Aunque la vacuna es efectiva y proporciona inmunidad en el 99% de las personas con una sola dosis al cabo de un mes, en personas que por distintos motivos no han sido vacunadas, el virus puede llegar a provocar más de un 50% de mortalidad cuando consigue desarrollar los cuadros más graves de la enfermedad, ya que no existe curación y solo se puede proporcionar a los enfermos tratamiento sintomático y de soporte.
En cuanto a la prevención de la fiebre amarilla urbana se puede realizar mediante vacunación a gran escala y medidas para hacer desaparecer el vector, como eliminación de aguas estancadas y demás criaderos potenciales de mosquitos, junto con insecticidas, repelentes y mosquiteras; en cambio, la vacunación es el único medio eficaz de lucha en las zonas selváticas. En 2005 se creó el “Certificado Internacional de Vacunación y Profilaxis” (ICVP) como condición imprescindible para la entrada en un país, incluso sólo en tránsito, de viajeros procedentes de zonas endémicas.
La estrategia de prevención vacunal en regiones con riesgo de transmisión del virus comprende dos tipos de actuación.

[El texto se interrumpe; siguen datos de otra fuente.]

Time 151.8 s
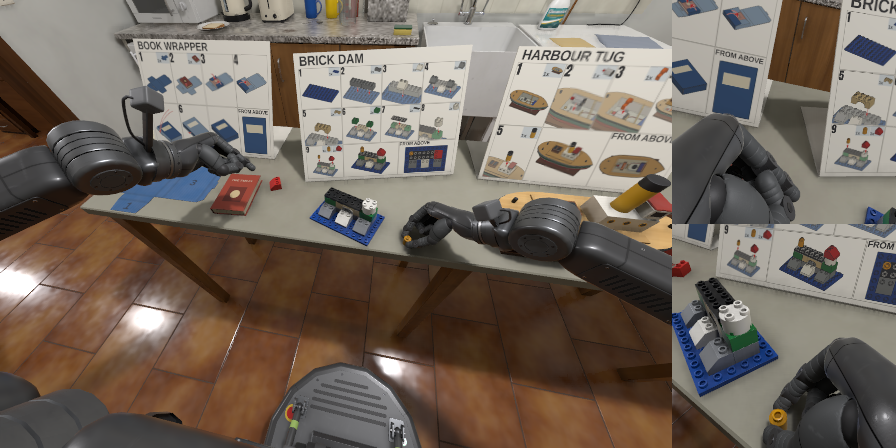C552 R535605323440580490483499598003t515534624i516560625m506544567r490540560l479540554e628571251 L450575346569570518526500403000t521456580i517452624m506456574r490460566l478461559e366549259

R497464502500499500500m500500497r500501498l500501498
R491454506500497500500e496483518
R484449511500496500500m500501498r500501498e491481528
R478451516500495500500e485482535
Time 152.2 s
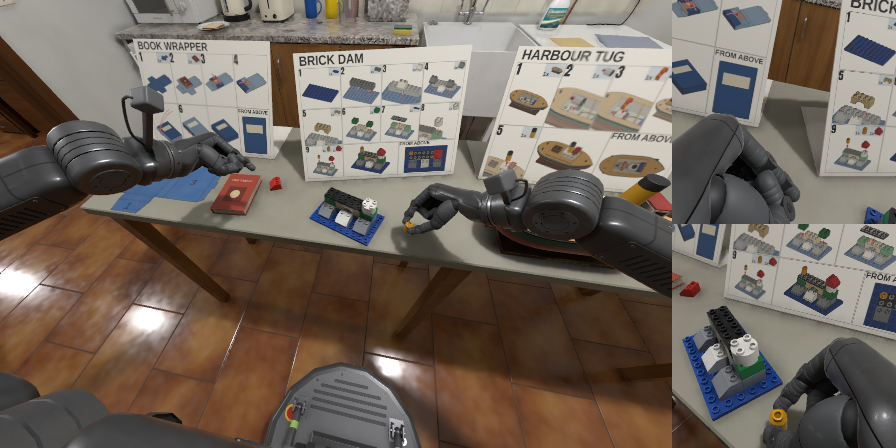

El primero es la inclusión de la vacuna en los calendarios nacionales de vacunación a los 12 meses de vida; la vacuna se debe aplicar por vía subcutánea en una sola dosis de 0,5 ml, en la parte superior del brazo (se puede administrar simultáneamente con cualquier otra vacuna). El segundo componente de la prevención es la realización de campañas de vacunación colectiva para proteger a los grupos susceptibles de mayor edad en zonas de riesgo. La vacuna no está recomendada en menores de nueve meses, en adultos mayores de 60 años y en mujeres embarazadas. Durante los últimos 80 años la vacuna ha demostrado su seguridad y ha evitado la muerte de muchos millones de personas en todo el mundo.